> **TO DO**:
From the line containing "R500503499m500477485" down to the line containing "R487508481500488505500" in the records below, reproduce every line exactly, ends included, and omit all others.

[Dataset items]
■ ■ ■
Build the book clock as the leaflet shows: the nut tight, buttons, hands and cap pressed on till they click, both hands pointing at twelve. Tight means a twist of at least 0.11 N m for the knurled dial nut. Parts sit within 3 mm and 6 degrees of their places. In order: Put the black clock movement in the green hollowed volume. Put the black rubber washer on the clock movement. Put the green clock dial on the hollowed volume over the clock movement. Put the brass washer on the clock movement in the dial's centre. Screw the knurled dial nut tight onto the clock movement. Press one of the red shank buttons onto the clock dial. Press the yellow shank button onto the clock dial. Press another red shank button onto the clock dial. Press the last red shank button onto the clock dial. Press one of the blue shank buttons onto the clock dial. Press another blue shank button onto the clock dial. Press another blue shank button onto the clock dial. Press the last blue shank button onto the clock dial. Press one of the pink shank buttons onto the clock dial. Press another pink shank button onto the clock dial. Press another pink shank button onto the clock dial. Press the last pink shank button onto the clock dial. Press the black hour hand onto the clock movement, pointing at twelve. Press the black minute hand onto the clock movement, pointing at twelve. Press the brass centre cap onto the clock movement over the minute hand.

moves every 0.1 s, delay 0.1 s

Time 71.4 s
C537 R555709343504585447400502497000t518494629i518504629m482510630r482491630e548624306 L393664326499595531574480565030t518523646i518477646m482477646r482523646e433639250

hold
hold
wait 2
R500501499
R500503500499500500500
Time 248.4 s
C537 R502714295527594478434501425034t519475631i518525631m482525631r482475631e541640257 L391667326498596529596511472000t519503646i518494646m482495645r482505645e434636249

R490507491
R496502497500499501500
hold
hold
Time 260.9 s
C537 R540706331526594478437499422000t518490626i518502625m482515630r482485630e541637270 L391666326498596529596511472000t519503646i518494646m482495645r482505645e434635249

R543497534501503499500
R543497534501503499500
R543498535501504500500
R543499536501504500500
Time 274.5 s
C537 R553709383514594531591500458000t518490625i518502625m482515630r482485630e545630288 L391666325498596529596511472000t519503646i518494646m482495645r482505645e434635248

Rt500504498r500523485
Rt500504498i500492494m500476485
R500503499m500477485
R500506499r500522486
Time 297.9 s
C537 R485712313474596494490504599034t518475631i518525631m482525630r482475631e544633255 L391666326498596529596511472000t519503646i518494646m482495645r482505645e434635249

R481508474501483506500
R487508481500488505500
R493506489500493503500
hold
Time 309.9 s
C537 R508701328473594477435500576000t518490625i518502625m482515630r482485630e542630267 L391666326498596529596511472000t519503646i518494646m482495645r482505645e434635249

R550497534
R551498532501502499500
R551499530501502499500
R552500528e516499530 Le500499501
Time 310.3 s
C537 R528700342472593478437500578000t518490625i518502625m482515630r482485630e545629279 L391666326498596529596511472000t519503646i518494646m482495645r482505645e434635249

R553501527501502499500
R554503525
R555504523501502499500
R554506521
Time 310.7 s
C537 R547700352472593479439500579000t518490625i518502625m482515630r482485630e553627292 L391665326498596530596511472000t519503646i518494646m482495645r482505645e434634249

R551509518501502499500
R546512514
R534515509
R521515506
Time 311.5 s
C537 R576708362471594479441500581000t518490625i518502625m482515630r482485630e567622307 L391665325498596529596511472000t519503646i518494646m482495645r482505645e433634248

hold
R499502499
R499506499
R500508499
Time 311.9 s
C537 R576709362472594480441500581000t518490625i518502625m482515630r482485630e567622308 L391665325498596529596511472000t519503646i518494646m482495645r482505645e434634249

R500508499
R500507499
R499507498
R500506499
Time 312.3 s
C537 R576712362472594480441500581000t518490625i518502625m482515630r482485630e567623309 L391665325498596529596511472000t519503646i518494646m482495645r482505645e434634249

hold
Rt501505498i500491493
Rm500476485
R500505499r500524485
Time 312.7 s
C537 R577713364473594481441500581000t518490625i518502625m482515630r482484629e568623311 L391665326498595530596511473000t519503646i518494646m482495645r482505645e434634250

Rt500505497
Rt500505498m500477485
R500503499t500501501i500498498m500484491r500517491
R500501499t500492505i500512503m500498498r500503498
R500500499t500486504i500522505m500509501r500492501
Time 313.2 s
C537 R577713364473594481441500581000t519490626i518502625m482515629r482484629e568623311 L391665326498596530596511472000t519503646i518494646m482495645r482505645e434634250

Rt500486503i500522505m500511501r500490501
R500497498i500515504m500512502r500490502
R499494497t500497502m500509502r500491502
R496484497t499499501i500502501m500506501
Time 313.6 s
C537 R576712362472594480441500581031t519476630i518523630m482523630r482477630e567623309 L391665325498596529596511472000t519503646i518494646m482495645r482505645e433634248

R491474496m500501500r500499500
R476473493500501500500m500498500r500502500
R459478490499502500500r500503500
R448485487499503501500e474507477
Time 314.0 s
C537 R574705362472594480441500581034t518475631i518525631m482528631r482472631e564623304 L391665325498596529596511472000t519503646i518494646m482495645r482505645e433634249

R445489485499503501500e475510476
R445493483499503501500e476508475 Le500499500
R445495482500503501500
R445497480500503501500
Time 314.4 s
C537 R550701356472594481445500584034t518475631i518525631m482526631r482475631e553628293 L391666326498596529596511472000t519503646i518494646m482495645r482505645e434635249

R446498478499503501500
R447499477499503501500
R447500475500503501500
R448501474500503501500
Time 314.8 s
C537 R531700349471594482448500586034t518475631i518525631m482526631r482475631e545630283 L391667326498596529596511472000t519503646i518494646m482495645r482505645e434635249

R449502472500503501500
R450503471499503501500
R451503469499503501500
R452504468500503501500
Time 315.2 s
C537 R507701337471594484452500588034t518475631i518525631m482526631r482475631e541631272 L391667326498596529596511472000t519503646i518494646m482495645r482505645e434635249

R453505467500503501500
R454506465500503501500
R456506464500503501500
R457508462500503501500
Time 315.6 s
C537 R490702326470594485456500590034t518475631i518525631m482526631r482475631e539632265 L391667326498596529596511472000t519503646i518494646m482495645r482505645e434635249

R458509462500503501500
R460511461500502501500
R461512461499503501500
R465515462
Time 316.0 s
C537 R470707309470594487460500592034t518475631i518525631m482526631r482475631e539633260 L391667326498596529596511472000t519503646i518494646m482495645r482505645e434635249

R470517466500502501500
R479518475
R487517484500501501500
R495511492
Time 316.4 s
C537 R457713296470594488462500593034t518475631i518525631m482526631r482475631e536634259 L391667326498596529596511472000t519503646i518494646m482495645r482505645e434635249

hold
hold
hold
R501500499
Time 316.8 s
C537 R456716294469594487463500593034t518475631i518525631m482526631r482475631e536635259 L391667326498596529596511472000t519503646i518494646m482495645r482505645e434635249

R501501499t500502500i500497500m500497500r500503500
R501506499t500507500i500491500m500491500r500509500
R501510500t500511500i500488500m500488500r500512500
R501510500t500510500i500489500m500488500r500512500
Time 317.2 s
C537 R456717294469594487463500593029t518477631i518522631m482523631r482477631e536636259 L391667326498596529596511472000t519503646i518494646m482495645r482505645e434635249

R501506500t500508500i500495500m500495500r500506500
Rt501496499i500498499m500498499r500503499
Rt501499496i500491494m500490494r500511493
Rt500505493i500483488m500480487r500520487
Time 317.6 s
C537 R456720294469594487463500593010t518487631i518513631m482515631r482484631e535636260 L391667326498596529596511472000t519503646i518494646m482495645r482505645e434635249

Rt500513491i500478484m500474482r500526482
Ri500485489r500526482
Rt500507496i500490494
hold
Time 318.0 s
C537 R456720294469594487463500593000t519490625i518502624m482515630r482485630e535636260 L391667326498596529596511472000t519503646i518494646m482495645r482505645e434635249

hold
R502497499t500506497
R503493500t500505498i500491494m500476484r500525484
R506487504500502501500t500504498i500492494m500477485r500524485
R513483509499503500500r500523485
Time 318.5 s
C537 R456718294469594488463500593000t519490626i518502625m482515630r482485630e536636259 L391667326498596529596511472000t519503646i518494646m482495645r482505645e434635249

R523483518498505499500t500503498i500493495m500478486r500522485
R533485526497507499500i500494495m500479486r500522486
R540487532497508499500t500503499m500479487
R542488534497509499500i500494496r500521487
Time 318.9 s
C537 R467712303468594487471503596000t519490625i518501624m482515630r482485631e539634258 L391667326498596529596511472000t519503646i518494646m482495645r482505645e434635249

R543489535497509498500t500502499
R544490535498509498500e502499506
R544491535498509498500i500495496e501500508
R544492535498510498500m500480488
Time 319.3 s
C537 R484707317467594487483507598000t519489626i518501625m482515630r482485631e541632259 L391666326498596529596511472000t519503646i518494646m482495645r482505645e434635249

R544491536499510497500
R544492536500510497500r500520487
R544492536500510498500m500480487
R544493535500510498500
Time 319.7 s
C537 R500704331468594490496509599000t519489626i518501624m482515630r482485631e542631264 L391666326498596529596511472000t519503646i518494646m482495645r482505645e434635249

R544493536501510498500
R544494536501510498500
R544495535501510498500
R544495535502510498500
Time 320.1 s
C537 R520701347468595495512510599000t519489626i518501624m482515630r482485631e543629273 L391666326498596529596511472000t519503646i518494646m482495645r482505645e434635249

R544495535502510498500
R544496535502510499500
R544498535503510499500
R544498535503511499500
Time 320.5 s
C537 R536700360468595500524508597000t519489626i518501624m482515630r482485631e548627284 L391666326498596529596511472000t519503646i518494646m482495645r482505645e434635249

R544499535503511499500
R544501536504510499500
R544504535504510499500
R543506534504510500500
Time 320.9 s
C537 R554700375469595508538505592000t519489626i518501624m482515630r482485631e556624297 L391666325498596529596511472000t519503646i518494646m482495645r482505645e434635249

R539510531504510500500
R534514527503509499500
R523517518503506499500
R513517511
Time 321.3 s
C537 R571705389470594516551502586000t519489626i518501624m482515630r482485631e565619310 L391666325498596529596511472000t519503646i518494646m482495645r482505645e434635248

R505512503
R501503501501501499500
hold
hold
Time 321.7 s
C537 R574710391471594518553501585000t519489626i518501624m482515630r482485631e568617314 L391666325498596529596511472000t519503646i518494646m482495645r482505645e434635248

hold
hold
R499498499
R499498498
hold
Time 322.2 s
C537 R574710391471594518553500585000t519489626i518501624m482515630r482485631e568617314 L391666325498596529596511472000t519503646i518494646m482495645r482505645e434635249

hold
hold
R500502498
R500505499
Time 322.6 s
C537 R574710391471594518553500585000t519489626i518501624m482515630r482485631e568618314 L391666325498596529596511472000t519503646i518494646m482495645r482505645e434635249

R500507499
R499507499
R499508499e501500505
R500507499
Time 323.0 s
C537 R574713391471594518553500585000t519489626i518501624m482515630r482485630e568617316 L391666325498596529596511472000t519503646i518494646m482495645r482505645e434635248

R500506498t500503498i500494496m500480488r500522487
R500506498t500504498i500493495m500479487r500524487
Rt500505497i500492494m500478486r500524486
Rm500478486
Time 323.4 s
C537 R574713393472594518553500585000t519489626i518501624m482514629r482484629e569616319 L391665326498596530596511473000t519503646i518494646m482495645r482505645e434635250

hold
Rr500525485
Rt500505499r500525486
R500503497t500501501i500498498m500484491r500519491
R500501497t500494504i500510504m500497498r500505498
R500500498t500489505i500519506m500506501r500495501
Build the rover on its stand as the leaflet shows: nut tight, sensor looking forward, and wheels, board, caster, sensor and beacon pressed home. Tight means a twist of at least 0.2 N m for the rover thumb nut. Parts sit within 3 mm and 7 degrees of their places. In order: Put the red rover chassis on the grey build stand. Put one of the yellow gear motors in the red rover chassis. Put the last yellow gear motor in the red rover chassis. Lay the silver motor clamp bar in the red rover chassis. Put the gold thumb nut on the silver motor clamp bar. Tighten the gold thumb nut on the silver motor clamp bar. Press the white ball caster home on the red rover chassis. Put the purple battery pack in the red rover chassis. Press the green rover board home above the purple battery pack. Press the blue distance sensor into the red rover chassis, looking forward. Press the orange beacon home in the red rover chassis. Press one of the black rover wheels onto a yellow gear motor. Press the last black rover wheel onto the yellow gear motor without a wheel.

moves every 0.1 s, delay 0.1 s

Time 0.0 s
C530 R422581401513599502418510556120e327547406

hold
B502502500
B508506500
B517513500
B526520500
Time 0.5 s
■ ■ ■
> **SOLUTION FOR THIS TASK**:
R500503499m500477485
R500506499r500522486
Time 297.9 s
C537 R485712313474596494490504599034t518475631i518525631m482525630r482475631e544633255 L391666326498596529596511472000t519503646i518494646m482495645r482505645e434635249

R481508474501483506500
R487508481500488505500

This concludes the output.